A technical review of the IBM 970 CPU.
by Bruce Boettjer, Sr. Engineer for Momentum Computer
Actually, an awful lot! The smart folks at Mercury Computer wrote a white paper just after the G4 processor came out. Essentially, this paper showed the G4 to be quite capable, if one could only keep it well fed with data. In those days, MPX bus was the fastest in the land (PowerPC land, anyways), but could still only provide a 'paltry' 800MBytes/sec in practice. What this meant to the G4, was that it was to spend most of it's time waiting on data. One of the new things in the 970 is the EIO (Elastic IO) Front-Side bus that is actually two unidirectional 32-bit busses. Each of these busses can saturate with data at 500MHz DDR (1G Transfers/sec). This yeilds a much more satisfying 8GigaBytes/sec of throughput. To date, the author understands that over %95 bus utilization is achievable.

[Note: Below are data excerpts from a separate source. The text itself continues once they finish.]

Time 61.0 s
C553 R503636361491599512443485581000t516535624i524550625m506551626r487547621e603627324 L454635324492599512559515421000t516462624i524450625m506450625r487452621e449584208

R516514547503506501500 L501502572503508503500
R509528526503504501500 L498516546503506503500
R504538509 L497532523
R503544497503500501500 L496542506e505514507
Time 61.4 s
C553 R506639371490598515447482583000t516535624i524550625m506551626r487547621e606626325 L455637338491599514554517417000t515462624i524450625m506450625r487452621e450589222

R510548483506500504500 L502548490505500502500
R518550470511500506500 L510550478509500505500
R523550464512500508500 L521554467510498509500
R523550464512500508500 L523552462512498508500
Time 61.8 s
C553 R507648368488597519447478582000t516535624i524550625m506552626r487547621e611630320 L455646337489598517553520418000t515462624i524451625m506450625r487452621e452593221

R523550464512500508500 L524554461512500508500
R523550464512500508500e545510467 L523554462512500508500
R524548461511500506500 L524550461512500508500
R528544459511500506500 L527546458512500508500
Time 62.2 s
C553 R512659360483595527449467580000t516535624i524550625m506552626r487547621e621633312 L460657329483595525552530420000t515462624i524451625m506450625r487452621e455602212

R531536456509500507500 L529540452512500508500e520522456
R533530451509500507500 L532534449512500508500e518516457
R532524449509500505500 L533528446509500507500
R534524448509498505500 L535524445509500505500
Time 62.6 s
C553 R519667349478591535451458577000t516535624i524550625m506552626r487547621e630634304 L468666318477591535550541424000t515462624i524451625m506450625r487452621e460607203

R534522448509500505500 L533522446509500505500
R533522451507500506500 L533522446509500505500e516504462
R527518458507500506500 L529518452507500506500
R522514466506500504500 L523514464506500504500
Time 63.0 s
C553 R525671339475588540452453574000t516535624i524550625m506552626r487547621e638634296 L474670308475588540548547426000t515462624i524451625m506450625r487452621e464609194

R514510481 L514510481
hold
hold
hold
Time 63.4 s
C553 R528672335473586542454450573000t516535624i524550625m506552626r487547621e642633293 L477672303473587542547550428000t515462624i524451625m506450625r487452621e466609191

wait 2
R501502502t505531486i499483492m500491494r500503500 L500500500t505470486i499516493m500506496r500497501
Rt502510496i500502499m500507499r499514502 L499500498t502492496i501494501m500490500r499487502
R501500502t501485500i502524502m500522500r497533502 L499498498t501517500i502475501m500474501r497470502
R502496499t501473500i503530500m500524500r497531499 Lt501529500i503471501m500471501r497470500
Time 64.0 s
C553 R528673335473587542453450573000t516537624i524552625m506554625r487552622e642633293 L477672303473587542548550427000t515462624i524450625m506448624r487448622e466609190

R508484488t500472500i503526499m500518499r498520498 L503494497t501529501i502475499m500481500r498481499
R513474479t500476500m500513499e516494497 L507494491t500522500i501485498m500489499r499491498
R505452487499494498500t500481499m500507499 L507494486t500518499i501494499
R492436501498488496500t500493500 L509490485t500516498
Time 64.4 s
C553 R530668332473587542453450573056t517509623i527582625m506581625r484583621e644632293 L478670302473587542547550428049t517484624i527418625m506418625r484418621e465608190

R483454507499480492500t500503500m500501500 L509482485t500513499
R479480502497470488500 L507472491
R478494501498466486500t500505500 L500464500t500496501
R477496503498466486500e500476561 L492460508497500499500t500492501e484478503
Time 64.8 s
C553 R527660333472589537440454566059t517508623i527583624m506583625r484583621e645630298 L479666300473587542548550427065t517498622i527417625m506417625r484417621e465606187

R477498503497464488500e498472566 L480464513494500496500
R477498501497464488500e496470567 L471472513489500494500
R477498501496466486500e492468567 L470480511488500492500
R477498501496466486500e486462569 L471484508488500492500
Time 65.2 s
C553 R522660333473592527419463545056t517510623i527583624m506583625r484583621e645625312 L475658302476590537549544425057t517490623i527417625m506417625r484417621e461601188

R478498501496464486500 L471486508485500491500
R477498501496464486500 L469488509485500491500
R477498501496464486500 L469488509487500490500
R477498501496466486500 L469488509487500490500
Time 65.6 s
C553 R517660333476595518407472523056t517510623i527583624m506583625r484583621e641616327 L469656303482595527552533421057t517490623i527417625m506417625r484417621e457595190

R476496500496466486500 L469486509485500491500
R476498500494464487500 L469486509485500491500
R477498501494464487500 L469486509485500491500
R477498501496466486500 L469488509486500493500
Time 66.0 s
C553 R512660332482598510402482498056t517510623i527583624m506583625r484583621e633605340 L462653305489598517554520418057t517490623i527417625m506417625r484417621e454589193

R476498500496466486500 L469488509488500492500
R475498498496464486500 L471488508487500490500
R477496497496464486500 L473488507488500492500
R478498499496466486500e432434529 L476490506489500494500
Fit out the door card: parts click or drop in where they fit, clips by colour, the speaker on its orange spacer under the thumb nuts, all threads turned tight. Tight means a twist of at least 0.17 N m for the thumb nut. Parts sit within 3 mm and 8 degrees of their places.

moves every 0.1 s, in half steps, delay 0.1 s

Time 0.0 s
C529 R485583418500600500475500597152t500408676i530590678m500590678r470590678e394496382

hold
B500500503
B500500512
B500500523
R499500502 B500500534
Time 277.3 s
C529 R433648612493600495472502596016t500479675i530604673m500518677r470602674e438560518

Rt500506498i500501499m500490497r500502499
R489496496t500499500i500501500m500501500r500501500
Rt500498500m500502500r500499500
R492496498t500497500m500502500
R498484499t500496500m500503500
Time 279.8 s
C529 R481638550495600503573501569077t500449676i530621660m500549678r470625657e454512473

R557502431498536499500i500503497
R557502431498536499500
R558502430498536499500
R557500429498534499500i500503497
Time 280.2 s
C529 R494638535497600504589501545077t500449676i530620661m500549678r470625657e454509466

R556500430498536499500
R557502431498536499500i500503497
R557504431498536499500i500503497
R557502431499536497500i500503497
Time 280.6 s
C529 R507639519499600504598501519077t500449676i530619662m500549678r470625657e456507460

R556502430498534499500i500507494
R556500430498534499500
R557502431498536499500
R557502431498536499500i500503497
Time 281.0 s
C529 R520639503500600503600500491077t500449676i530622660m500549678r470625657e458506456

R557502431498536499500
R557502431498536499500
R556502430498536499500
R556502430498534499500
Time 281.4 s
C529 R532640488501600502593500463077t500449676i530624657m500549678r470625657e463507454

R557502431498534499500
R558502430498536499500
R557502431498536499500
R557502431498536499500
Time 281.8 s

To really understand the 970, one must investigate its breeding. The legacy of 970 comes from IBM's Power4 architecture (another highly reliable processor that needed another processor to manage it). While Power4 had multiple CPUs on the same die, 970 has only 1, but with a lot of supercharged caveats... While this FAQ could probably innundate you with a lot of impressive numbers for the internals, what remains important is how those numbers are used - ergo, we'll stick to the elements that make the largest impact...
  1. This processor can maintain over 200 instructions 'in-flight' at any given moment. So this processor not only subscribes to Intels 'do single instructions really fast' paradigm, but introduces a massively parallel architecture that allows the best of both sides of the same coin: "Do a heck of a lot of things, at the same time, really fast".

  2. This processor blurs the line between 32-bit and 64-bit computing applications. One has to be very careful when describing the capabilities of this machine, as specsmanship can confuse the whole picture irreparibly.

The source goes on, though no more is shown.